Lembra-se do que o dr. Bryce afirmou sobre o poder da água?
Você já viu um incêndio começar num edifício com somente umas
poucas saídas? Todos se dirigem para as mesmas saídas - nosso
corpo trabalha da mesma forma.
Começará a limpar o lixo que está sendo ajuntado em seus sistemas
durante anos, e ele pode usar essa recém-encontrada energia
para fazer isso o mais rápido que puder. Assim, você de repente
começa a espirrar e expelir o muco em excesso.
Significa que pegou um resfriado? Não, você comeu um "resfriado".
Você criou um "resfriado" durante anos de péssimos hábitos
alimentares.
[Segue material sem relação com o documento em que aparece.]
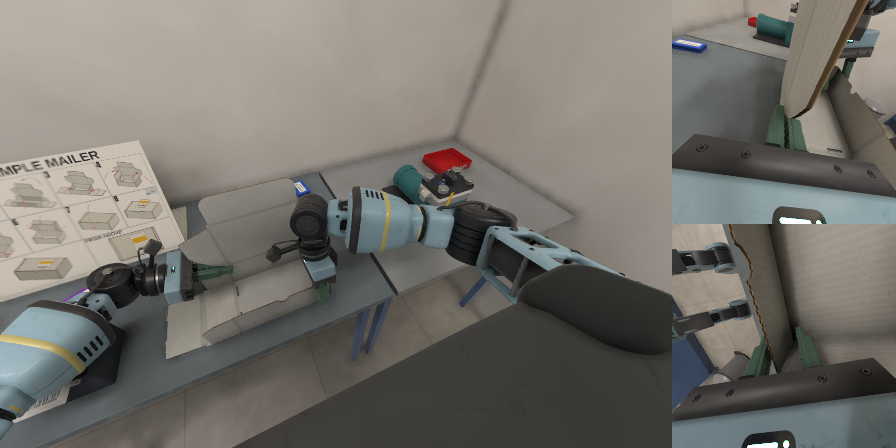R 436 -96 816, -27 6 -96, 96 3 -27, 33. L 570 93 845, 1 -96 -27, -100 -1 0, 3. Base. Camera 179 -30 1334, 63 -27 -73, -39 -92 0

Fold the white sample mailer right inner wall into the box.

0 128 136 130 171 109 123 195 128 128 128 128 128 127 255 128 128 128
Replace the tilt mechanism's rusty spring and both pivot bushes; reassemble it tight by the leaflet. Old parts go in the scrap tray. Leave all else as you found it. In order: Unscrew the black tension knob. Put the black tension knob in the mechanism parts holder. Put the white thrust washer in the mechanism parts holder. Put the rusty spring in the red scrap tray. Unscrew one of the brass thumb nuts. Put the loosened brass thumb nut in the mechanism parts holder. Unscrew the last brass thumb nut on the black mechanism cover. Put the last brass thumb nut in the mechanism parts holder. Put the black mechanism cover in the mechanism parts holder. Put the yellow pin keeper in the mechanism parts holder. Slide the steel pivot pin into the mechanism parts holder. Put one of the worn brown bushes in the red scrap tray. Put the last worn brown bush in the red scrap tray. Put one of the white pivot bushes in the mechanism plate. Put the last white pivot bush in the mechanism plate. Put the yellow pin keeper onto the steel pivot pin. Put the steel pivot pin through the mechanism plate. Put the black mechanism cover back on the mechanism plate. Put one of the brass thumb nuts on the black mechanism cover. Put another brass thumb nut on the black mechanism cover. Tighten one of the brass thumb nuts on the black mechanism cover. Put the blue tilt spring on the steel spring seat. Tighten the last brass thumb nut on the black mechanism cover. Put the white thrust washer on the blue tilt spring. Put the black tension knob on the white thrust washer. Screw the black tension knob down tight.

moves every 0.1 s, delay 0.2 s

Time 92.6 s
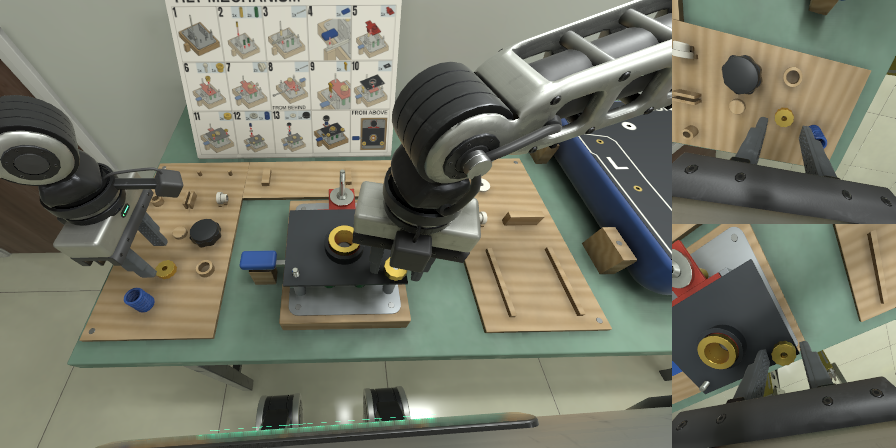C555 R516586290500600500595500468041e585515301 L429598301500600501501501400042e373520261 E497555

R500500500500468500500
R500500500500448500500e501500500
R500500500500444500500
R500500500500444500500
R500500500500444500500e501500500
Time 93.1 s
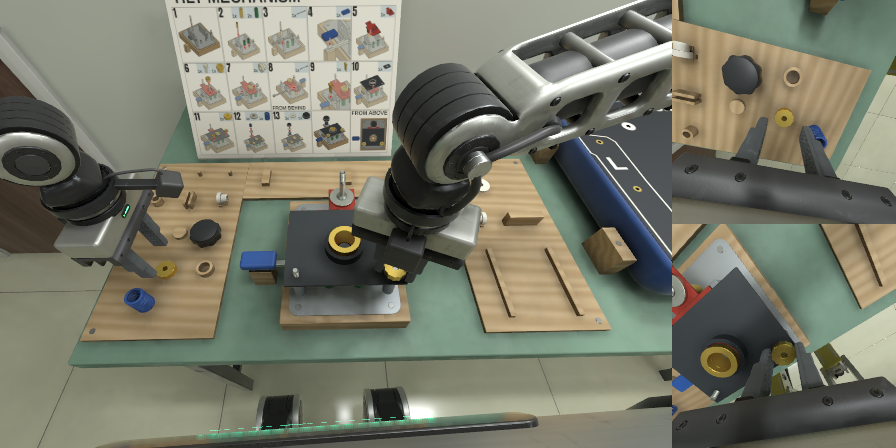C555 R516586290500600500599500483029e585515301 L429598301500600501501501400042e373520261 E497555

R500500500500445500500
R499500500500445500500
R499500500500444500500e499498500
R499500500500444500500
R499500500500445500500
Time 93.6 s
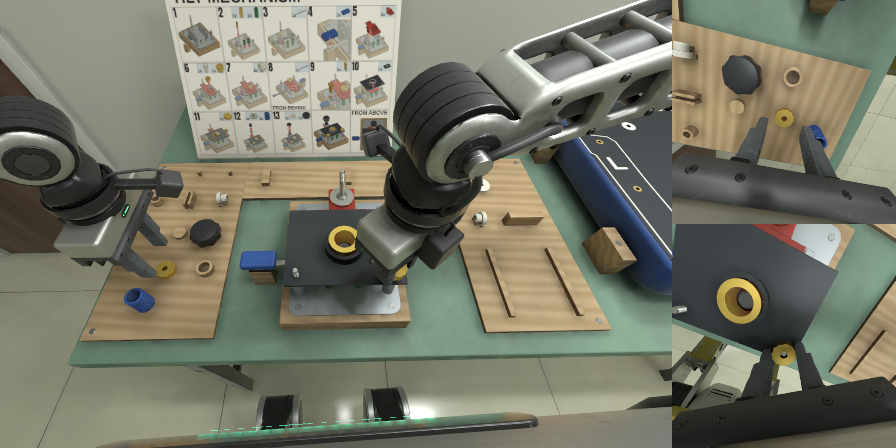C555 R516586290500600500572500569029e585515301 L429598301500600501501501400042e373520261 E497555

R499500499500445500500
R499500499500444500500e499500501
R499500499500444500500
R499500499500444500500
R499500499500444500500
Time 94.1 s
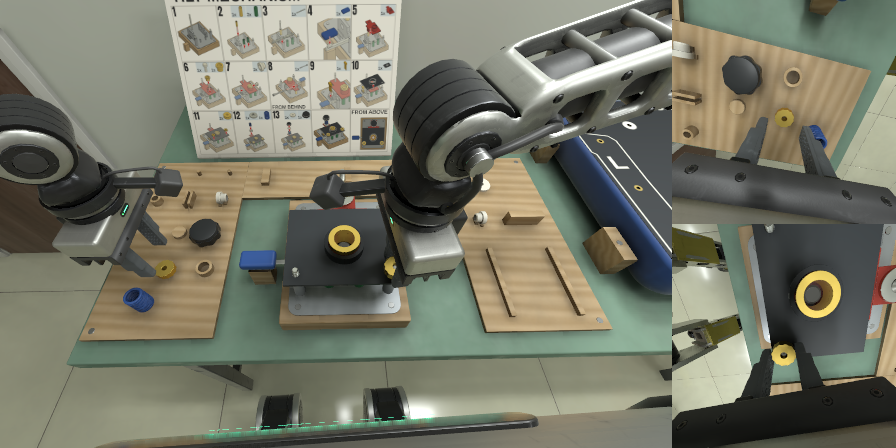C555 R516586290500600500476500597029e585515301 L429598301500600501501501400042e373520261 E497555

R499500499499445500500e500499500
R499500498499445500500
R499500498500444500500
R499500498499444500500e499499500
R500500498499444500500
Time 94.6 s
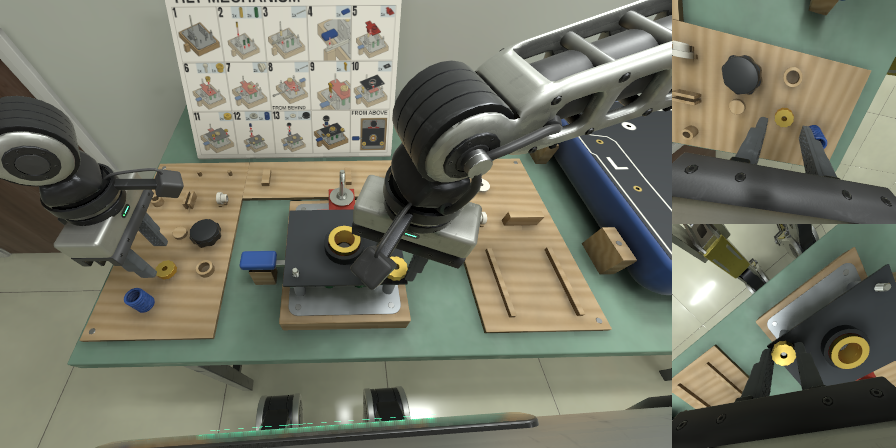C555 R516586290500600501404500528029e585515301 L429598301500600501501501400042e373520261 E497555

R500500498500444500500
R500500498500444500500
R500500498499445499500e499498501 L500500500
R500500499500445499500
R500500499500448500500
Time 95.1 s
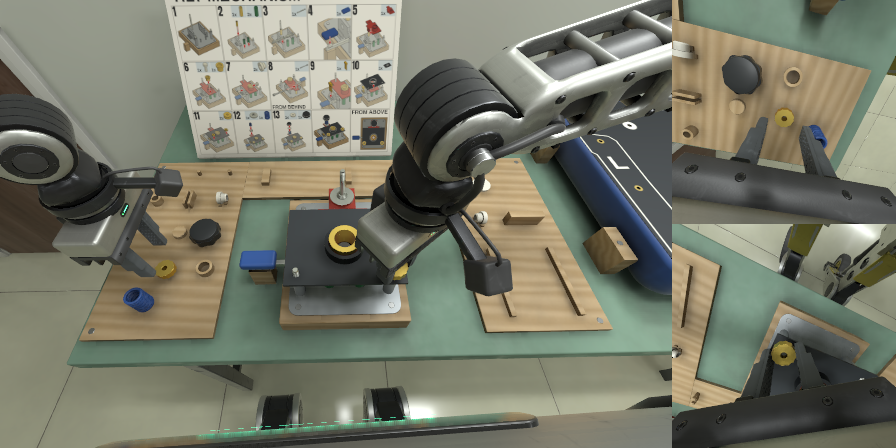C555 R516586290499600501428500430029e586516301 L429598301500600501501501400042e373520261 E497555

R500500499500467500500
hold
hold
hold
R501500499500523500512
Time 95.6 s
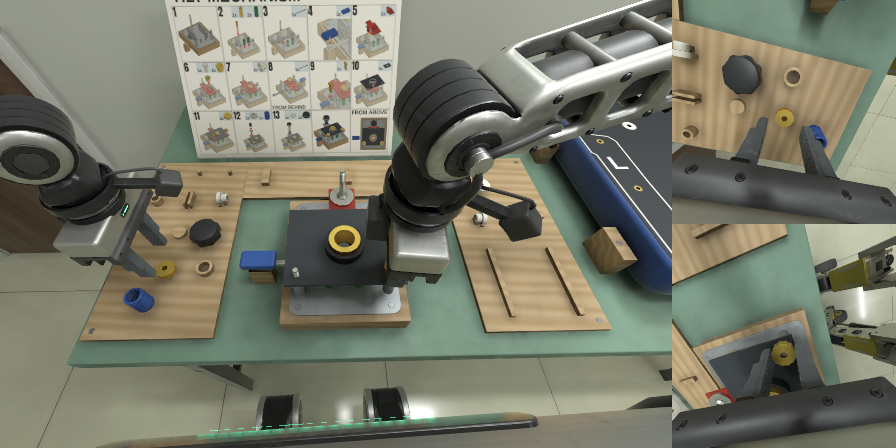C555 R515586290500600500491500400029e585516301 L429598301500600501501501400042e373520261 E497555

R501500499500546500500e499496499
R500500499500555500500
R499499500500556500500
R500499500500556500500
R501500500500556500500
Seu corpo pode agora ter energia para usar seus
órgãos de excreção para se livrar do excesso de resíduos anteriormente
acumulados nos tecidos e corrente sangüínea.
Um pequeno número de pessoas pode liberar venenos suficientes
de seus tecidos, para a corrente sangüínea, para produzir uma
leve dor de cabeça. Devem elas tomar um analgésico? Não! Onde
você quer esses venenos, fora ou dentro? Onde você quer o excesso
de muco, em seus lenços ou em seus pulmões? É um preço
pequeno a pagar pela limpeza de anos de péssimos hábitos de
saúde. A maioria das pessoas, porém, não terá nenhuma reação
negativa, mas se sentirá com um alto senso de energia e bemestar.
É claro que o espaço neste livro para discutir dieta é limitado;
muitos assuntos (como gorduras e óleos, açúcar, cigarros e outros)
foram deixados de lado. Assim, espero que este capítulo o
incentive a pesquisar sobre sua própria saúde pessoal.
Lembre-se: a qualidade de nossa fisiologia afeta nossas percepções
e comportamentos. A cada dia temos mais provas de que a
dieta norte-americana de comidas salgadas, comidas rápidas e
aditivos químicos está causando "armadilhas" de perdas no corpo,
e essas perdas alteram o nível de oxigenação e energia do corpo,
contribuindo para tudo - do câncer ao crime.